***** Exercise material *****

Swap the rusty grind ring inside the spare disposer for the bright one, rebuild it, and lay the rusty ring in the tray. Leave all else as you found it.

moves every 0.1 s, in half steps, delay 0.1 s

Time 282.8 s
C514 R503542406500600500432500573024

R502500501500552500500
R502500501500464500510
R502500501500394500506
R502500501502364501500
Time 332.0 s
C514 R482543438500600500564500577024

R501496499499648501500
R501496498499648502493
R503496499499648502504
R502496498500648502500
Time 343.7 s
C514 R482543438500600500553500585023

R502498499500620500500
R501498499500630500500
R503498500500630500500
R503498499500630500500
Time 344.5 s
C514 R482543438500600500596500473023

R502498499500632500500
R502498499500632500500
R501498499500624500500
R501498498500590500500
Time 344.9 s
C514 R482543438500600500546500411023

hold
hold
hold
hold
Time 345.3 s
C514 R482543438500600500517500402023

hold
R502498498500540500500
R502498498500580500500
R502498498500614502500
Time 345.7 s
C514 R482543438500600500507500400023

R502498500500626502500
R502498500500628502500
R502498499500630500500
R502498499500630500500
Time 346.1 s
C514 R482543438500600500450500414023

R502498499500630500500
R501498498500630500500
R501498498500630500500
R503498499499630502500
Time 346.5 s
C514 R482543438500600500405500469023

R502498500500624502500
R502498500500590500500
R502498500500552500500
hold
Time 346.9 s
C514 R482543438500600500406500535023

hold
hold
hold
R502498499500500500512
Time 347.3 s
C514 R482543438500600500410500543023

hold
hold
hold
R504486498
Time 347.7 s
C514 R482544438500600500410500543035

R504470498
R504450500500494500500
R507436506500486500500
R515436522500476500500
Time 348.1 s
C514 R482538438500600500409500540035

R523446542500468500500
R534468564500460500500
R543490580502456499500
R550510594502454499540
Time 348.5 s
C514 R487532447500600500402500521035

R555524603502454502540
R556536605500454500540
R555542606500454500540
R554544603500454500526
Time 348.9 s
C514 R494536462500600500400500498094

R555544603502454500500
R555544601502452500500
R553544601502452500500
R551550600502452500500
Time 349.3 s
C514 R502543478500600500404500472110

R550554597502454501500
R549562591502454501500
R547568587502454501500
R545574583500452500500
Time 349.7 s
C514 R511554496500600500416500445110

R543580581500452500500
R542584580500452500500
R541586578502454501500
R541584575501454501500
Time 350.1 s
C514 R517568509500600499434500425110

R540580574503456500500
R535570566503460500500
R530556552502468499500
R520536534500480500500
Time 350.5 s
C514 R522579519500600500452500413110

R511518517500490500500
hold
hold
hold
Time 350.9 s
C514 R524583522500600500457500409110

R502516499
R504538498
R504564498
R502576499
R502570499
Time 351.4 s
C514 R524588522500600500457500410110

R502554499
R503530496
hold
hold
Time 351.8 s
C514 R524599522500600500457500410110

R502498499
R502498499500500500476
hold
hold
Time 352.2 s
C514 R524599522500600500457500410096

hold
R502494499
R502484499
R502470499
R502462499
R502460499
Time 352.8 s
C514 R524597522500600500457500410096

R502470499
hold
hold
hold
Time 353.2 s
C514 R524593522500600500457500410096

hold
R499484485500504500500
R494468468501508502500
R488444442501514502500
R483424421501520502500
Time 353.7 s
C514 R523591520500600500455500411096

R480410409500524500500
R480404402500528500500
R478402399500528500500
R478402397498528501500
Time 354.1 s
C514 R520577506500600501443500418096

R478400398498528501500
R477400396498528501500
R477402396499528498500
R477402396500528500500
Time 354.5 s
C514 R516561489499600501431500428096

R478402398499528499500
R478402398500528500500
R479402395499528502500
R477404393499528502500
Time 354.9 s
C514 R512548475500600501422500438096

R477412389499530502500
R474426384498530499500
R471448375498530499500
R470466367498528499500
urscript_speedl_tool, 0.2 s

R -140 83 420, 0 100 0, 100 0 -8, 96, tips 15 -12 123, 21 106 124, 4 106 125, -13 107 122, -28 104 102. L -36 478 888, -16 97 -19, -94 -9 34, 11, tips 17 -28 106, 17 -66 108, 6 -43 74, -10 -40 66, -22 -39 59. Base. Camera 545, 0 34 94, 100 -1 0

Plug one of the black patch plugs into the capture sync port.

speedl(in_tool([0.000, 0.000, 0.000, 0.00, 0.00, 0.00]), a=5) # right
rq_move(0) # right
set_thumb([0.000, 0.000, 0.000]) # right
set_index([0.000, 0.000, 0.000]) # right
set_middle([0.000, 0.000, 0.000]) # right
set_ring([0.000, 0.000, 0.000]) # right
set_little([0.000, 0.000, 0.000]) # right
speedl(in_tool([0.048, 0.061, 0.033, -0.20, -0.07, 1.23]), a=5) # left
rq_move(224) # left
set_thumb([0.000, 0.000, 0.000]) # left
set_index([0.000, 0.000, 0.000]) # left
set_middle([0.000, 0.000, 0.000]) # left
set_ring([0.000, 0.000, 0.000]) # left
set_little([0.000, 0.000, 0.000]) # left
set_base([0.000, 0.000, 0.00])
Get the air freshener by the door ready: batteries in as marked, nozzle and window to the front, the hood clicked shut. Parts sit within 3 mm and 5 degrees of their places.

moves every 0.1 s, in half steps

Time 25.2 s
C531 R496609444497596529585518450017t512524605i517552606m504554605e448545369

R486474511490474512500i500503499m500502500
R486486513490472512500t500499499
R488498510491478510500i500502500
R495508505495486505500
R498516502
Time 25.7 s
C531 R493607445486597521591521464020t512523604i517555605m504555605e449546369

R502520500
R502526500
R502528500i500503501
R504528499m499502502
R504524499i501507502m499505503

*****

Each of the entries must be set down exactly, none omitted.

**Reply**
Swap the rusty grind ring inside the spare disposer for the bright one, rebuild it, and lay the rusty ring in the tray. Leave all else as you found it.

moves every 0.1 s, in half steps, delay 0.1 s

Time 282.8 s
C514 R503542406500600500432500573024

R502500501500552500500
R502500501500464500510
R502500501500394500506
R502500501502364501500
Time 332.0 s
C514 R482543438500600500564500577024

R501496499499648501500
R501496498499648502493
R503496499499648502504
R502496498500648502500
Time 343.7 s
C514 R482543438500600500553500585023

R502498499500620500500
R501498499500630500500
R503498500500630500500
R503498499500630500500
Time 344.5 s
C514 R482543438500600500596500473023

R502498499500632500500
R502498499500632500500
R501498499500624500500
R501498498500590500500
Time 344.9 s
C514 R482543438500600500546500411023

hold
hold
hold
hold
Time 345.3 s
C514 R482543438500600500517500402023

hold
R502498498500540500500
R502498498500580500500
R502498498500614502500
Time 345.7 s
C514 R482543438500600500507500400023

R502498500500626502500
R502498500500628502500
R502498499500630500500
R502498499500630500500
Time 346.1 s
C514 R482543438500600500450500414023

R502498499500630500500
R501498498500630500500
R501498498500630500500
R503498499499630502500
Time 346.5 s
C514 R482543438500600500405500469023

R502498500500624502500
R502498500500590500500
R502498500500552500500
hold
Time 346.9 s
C514 R482543438500600500406500535023

hold
hold
hold
R502498499500500500512
Time 347.3 s
C514 R482543438500600500410500543023

hold
hold
hold
R504486498
Time 347.7 s
C514 R482544438500600500410500543035

R504470498
R504450500500494500500
R507436506500486500500
R515436522500476500500
Time 348.1 s
C514 R482538438500600500409500540035

R523446542500468500500
R534468564500460500500
R543490580502456499500
R550510594502454499540
Time 348.5 s
C514 R487532447500600500402500521035

R555524603502454502540
R556536605500454500540
R555542606500454500540
R554544603500454500526
Time 348.9 s
C514 R494536462500600500400500498094

R555544603502454500500
R555544601502452500500
R553544601502452500500
R551550600502452500500
Time 349.3 s
C514 R502543478500600500404500472110

R550554597502454501500
R549562591502454501500
R547568587502454501500
R545574583500452500500
Time 349.7 s
C514 R511554496500600500416500445110

R543580581500452500500
R542584580500452500500
R541586578502454501500
R541584575501454501500
Time 350.1 s
C514 R517568509500600499434500425110

R540580574503456500500
R535570566503460500500
R530556552502468499500
R520536534500480500500
Time 350.5 s
C514 R522579519500600500452500413110

R511518517500490500500
hold
hold
hold
Time 350.9 s
C514 R524583522500600500457500409110

R502516499
R504538498
R504564498
R502576499
R502570499
Time 351.4 s
C514 R524588522500600500457500410110

R502554499
R503530496
hold
hold
Time 351.8 s
C514 R524599522500600500457500410110

R502498499
R502498499500500500476
hold
hold
Time 352.2 s
C514 R524599522500600500457500410096

hold
R502494499
R502484499
R502470499
R502462499
R502460499
Time 352.8 s
C514 R524597522500600500457500410096

R502470499
hold
hold
hold
Time 353.2 s
C514 R524593522500600500457500410096

hold
R499484485500504500500
R494468468501508502500
R488444442501514502500
R483424421501520502500
Time 353.7 s
C514 R523591520500600500455500411096

R480410409500524500500
R480404402500528500500
R478402399500528500500
R478402397498528501500
Time 354.1 s
C514 R520577506500600501443500418096

R478400398498528501500
R477400396498528501500
R477402396499528498500
R477402396500528500500
Time 354.5 s
C514 R516561489499600501431500428096

R478402398499528499500
R478402398500528500500
R479402395499528502500
R477404393499528502500
Time 354.9 s
C514 R512548475500600501422500438096

R477412389499530502500
R474426384498530499500
R471448375498530499500
R470466367498528499500
urscript_speedl_tool, 0.2 s

R -140 83 420, 0 100 0, 100 0 -8, 96, tips 15 -12 123, 21 106 124, 4 106 125, -13 107 122, -28 104 102. L -36 478 888, -16 97 -19, -94 -9 34, 11, tips 17 -28 106, 17 -66 108, 6 -43 74, -10 -40 66, -22 -39 59. Base. Camera 545, 0 34 94, 100 -1 0

Plug one of the black patch plugs into the capture sync port.

speedl(in_tool([0.000, 0.000, 0.000, 0.00, 0.00, 0.00]), a=5) # right
rq_move(0) # right
set_thumb([0.000, 0.000, 0.000]) # right
set_index([0.000, 0.000, 0.000]) # right
set_middle([0.000, 0.000, 0.000]) # right
set_ring([0.000, 0.000, 0.000]) # right
set_little([0.000, 0.000, 0.000]) # right
speedl(in_tool([0.048, 0.061, 0.033, -0.20, -0.07, 1.23]), a=5) # left
rq_move(224) # left
set_thumb([0.000, 0.000, 0.000]) # left
set_index([0.000, 0.000, 0.000]) # left
set_middle([0.000, 0.000, 0.000]) # left
set_ring([0.000, 0.000, 0.000]) # left
set_little([0.000, 0.000, 0.000]) # left
set_base([0.000, 0.000, 0.00])
Get the air freshener by the door ready: batteries in as marked, nozzle and window to the front, the hood clicked shut. Parts sit within 3 mm and 5 degrees of their places.

moves every 0.1 s, in half steps

Time 25.2 s
C531 R496609444497596529585518450017t512524605i517552606m504554605e448545369

R486474511490474512500i500503499m500502500
R486486513490472512500t500499499
R488498510491478510500i500502500
R495508505495486505500
R498516502
Time 25.7 s
C531 R493607445486597521591521464020t512523604i517555605m504555605e449546369

R502520500
R502526500
R502528500i500503501
R504528499m499502502
R504524499i501507502m499505503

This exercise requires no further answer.